Wednesday, 25 Mar 2026

House conservatives erupt over Senate GOP, White House deal amid SAVE Act fight

Conservative House members are revolting against a Senate GOP deal to end the DHS shutdown, arguing that a budget reconciliation plan for ICE and voter ID is a political trap.


House conservatives erupt over Senate GOP, White House deal amid SAVE Act fight

Senate Republicans are eyeing a second "big, beautiful bill" via the budget reconciliation process aimed at funding portions of Immigration and Customs Enforcement (ICE) that would likely get little to no Democratic support.

But a growing contingent of House Republicans who are refusing to vote for any Senate-led legislation are crying foul on that portion of the plan.

"This is gaslighting. The American people are not stupid and will not accept more failure theater from Republicans in Congress."

Rep. Randy Fine, R-Fla., who led a letter to Senate Majority Leader John Thune, R-S.D., vowing to oppose Senate bills until the SAVE America Act was passed, signaled he would reserve final judgment until a legislative proposal was released. But he did signal some skepticism in comments to Fox News Digital on Tuesday.

"It will not resolve my issue. I mean, look, they can say they'll put it in reconciliation if they want.
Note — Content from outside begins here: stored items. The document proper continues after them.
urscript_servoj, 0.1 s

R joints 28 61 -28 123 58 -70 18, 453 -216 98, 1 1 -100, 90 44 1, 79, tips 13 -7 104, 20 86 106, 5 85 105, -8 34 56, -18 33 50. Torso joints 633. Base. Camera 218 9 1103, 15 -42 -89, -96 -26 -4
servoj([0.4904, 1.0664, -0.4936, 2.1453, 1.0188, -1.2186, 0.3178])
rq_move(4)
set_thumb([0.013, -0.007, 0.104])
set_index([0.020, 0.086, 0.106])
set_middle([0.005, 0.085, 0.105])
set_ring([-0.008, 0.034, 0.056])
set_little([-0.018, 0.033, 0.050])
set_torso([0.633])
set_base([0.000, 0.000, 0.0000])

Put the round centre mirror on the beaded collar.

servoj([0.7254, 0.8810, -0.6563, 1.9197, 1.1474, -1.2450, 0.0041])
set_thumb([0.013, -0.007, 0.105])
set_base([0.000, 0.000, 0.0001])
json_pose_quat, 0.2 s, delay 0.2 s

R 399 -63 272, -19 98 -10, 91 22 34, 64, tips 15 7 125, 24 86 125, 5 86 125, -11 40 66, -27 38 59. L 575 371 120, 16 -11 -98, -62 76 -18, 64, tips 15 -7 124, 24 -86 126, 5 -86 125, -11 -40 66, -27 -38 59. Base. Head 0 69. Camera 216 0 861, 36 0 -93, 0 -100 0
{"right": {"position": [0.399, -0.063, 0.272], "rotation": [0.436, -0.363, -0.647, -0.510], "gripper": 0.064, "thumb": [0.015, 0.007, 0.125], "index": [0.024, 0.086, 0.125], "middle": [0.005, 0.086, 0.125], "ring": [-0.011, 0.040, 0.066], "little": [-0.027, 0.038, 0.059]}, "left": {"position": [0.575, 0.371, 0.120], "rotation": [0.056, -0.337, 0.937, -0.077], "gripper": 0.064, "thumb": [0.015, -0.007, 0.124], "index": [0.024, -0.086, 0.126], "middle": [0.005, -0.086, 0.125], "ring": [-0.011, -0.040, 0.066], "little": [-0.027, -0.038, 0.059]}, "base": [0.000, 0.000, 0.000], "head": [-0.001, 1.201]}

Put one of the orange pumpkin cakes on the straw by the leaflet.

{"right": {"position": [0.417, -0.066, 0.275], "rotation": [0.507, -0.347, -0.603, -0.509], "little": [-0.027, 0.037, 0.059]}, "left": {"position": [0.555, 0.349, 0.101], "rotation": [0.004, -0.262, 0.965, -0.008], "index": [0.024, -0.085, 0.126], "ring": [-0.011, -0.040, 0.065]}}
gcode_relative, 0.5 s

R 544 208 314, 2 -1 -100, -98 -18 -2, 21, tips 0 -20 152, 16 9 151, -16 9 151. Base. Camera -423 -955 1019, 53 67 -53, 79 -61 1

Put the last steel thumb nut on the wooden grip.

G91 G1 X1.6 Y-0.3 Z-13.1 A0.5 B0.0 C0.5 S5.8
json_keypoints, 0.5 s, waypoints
But I will continue to vote no on all Senate bills until the SAVE America Act is passed," Fine said.

He made an exception for funding DHS, however, particularly if the final Senate bill was a modified version of that which the House already passed in January.
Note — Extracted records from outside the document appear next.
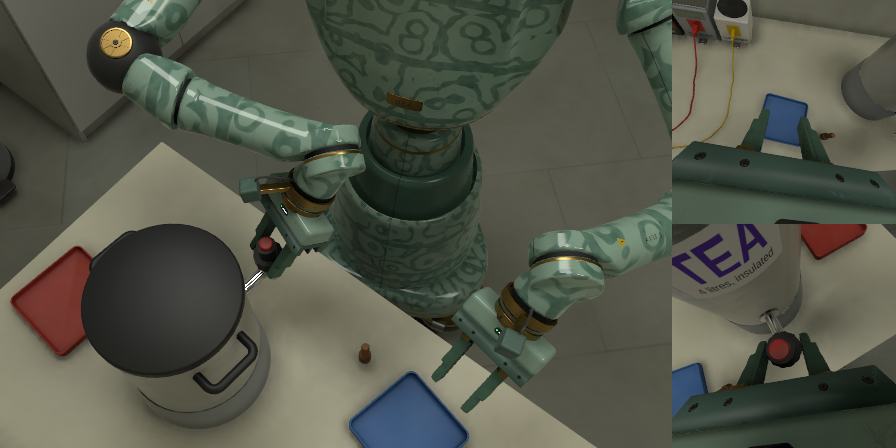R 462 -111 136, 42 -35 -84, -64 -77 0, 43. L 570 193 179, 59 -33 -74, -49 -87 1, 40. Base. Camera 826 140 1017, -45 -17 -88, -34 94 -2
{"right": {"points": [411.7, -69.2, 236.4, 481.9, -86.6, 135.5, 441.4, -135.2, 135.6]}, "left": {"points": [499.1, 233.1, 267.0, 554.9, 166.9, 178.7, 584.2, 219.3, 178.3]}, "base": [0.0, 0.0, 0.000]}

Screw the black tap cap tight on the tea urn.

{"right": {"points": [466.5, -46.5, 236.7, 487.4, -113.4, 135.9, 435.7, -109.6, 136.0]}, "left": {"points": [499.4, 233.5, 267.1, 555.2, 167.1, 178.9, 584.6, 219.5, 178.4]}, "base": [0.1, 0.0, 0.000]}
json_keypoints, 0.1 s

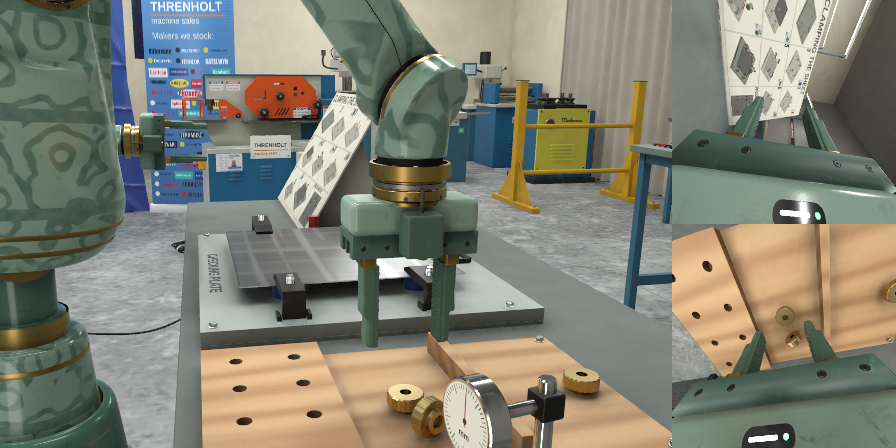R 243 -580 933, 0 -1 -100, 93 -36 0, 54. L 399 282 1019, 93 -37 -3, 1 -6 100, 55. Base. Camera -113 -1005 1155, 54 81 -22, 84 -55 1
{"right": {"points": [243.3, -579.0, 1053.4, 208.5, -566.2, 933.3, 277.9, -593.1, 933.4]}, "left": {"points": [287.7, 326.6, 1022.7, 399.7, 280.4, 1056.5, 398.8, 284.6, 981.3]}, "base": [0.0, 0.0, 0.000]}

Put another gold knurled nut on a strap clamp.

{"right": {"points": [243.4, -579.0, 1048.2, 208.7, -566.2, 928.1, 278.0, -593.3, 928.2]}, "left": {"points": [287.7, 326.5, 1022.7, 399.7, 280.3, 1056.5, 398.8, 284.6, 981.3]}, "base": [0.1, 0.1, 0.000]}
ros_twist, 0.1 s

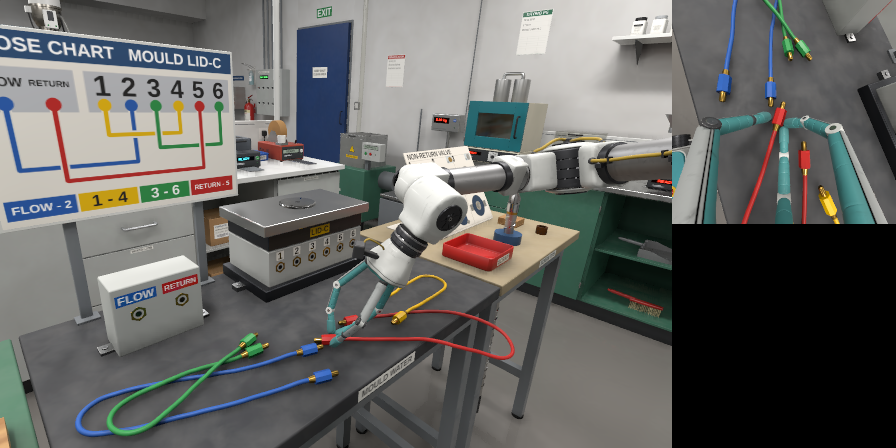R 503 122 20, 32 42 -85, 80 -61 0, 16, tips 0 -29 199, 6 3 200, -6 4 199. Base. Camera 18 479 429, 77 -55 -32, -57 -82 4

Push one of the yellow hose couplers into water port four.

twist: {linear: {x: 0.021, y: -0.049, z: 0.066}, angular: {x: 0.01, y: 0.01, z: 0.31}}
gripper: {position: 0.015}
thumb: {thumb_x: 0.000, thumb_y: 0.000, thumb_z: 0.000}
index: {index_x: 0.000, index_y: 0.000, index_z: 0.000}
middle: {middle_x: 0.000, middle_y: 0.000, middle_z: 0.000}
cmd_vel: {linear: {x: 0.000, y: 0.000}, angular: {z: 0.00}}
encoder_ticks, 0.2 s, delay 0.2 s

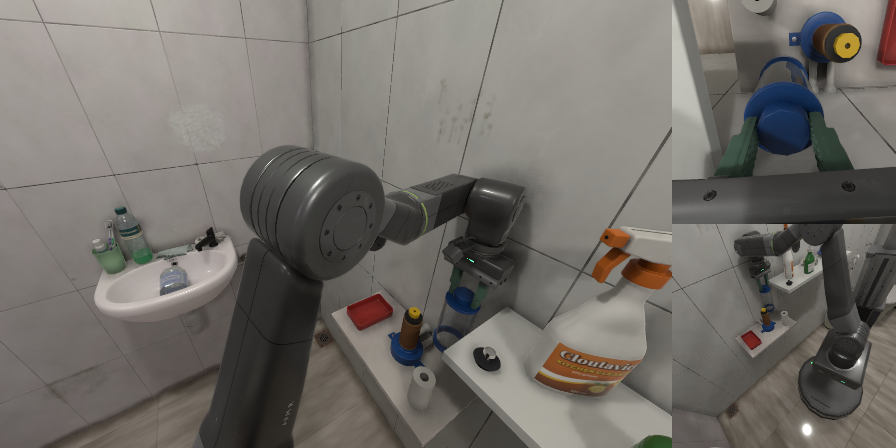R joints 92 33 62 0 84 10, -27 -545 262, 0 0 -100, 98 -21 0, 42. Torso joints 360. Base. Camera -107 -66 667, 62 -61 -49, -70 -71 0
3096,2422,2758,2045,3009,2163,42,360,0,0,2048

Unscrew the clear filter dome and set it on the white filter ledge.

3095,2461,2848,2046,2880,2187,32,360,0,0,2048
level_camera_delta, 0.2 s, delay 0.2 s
The working framework would see ICE funding carved from the broader DHS spending bill, something Senate Democrats have tried to do in recent weeks but were blocked by Senate Republicans. That means most of the agency would be reopened, and ICE would be dealt with in the future through budget reconciliation, the process that nearly ripped the GOP apart last year when they passed the "big, beautiful bill." And part of the deal would also see Republicans pair portions of the SAVE America Act tossed in with ICE funding, which some Senate Republicans are already skeptical of.

The remainder of DHS would be funded via a bipartisan deal that could be released as soon as Tuesday.
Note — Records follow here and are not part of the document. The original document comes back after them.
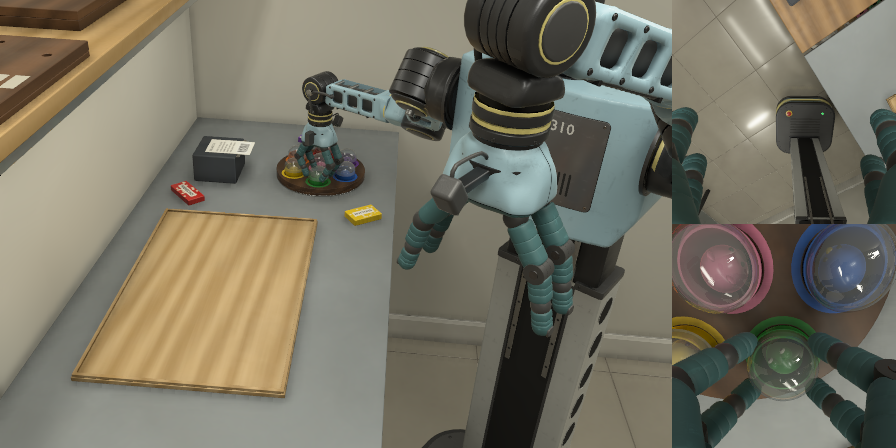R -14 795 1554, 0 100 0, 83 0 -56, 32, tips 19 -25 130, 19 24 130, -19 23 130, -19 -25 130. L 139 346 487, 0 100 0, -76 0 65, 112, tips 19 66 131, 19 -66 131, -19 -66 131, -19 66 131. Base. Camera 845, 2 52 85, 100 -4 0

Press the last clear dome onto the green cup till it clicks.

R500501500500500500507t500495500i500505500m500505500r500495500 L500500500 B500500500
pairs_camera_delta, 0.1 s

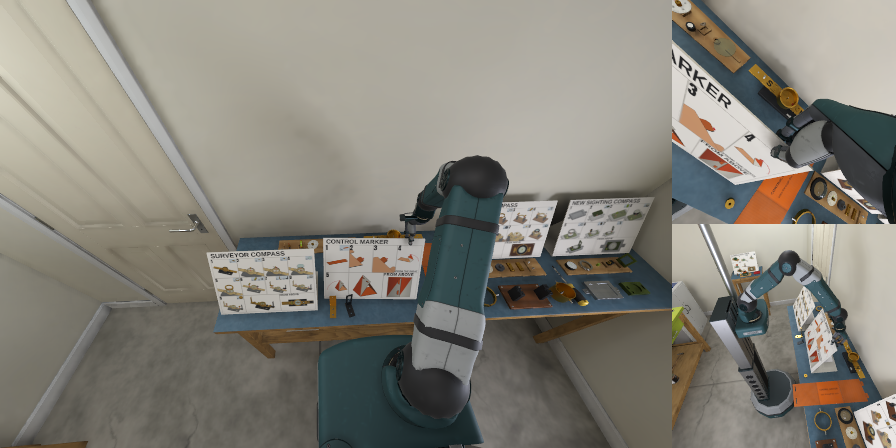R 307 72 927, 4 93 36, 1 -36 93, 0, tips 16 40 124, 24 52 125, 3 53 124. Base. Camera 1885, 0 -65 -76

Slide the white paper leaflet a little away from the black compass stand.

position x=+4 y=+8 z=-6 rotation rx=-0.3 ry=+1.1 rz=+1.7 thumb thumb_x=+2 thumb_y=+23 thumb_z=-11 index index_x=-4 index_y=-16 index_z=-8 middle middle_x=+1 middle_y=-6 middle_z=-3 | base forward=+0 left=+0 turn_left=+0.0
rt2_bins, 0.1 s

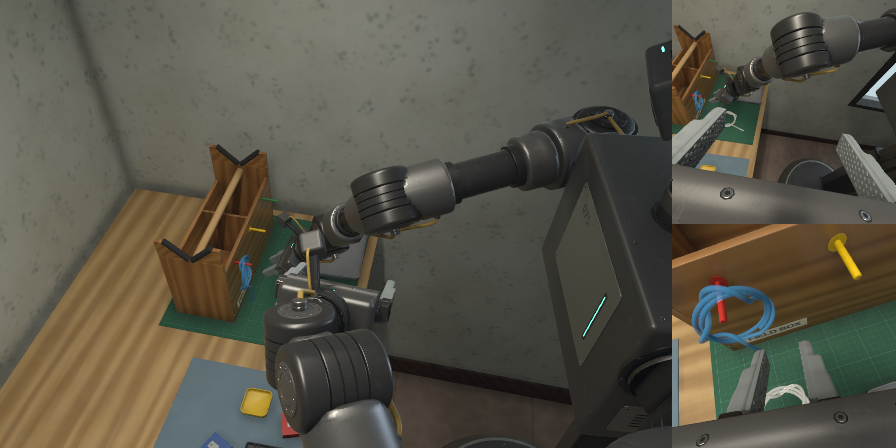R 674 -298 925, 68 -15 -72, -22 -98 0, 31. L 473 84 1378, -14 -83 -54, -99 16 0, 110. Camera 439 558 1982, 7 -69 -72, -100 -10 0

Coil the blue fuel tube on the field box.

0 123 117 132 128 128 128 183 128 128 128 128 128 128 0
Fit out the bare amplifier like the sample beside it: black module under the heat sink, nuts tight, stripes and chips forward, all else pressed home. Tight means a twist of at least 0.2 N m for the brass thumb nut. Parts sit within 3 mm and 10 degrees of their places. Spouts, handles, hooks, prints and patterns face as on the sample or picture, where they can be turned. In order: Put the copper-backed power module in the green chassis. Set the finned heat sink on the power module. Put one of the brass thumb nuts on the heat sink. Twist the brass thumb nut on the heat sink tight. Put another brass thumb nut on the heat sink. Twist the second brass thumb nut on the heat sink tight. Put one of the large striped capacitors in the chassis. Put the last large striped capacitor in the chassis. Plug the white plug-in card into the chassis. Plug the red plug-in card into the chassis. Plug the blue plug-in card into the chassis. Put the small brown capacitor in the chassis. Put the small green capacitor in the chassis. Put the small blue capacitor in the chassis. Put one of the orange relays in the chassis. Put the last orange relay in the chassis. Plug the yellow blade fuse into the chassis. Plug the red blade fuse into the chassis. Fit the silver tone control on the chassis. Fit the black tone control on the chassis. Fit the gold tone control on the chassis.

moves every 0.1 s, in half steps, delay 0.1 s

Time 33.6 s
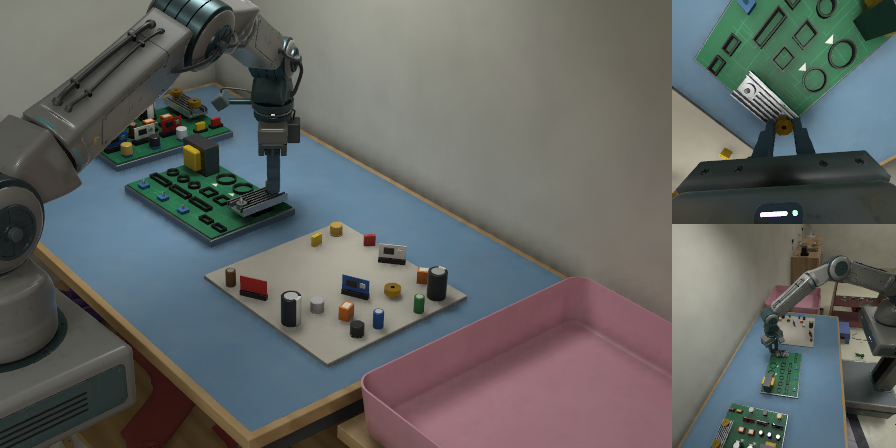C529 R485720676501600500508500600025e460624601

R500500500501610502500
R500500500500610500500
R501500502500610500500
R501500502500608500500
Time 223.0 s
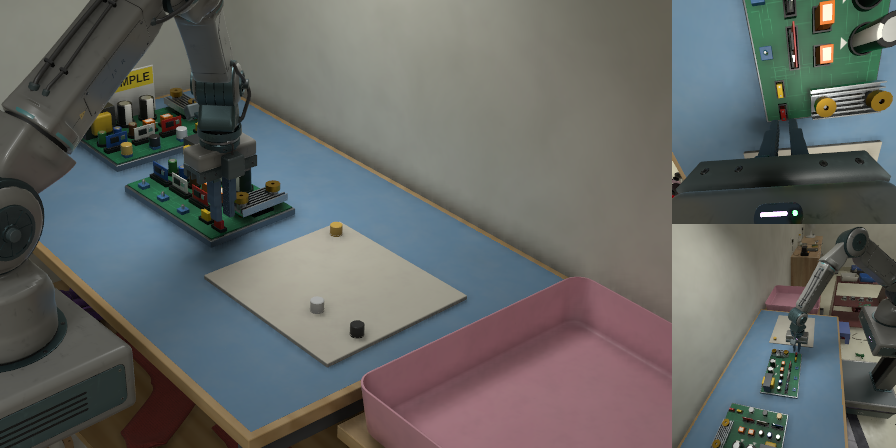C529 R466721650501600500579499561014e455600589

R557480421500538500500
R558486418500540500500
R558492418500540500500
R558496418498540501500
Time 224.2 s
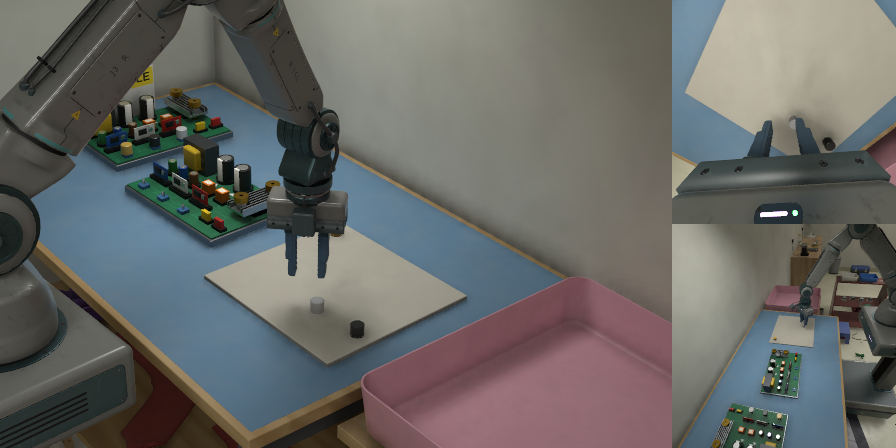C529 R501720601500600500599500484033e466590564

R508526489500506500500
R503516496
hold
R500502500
But the budget reconciliation process is a long and politically arduous path that could take months - a particularly difficult feat in an election year.

There's also been skepticism in both the House and Senate that Republicans' razor-thin majorities could unite enough to pass another massive bill, like the one signed into law by Trump in July that mainly dealt with his tax plans.

Conservatives have also noted that there's little chance many of the SAVE America Act's provisions could survive the strict guardrails around what can be included in reconciliation.

A source familiar with the House Freedom Caucus's thinking also panned the prospective deal to Fox News Digital.

"Radical progressive Democrats shut down Homeland Security to protect criminal aliens. Why on earth would we hand them exactly what they want by keeping the deportation wing unfunded?" the source said on Tuesday. "We hold the leverage. Don't surrender it. No more kicking immigration enforcement down the road, so Democrats can take a victory lap."

It would put the group at odds with not only Republican leaders in the Senate, but potentially the White House as well.

And a source familiar with negotiations on DHS retorted to Fox News Digital that the Freedom Caucus' argument comparing the talking filibuster with reconciliation was "not even close to being the same."The key difference is that during reconciliation there is limited debate and only amendments that deal directly with what's in the package can be offered, while in a talking filibuster there is unlimited debate and unlimited amendments.The Senate GOP wanted to avoid the latter scenario, given that they aren't unified to block every Democratic amendment that could have drastically altered the SAVE America Act.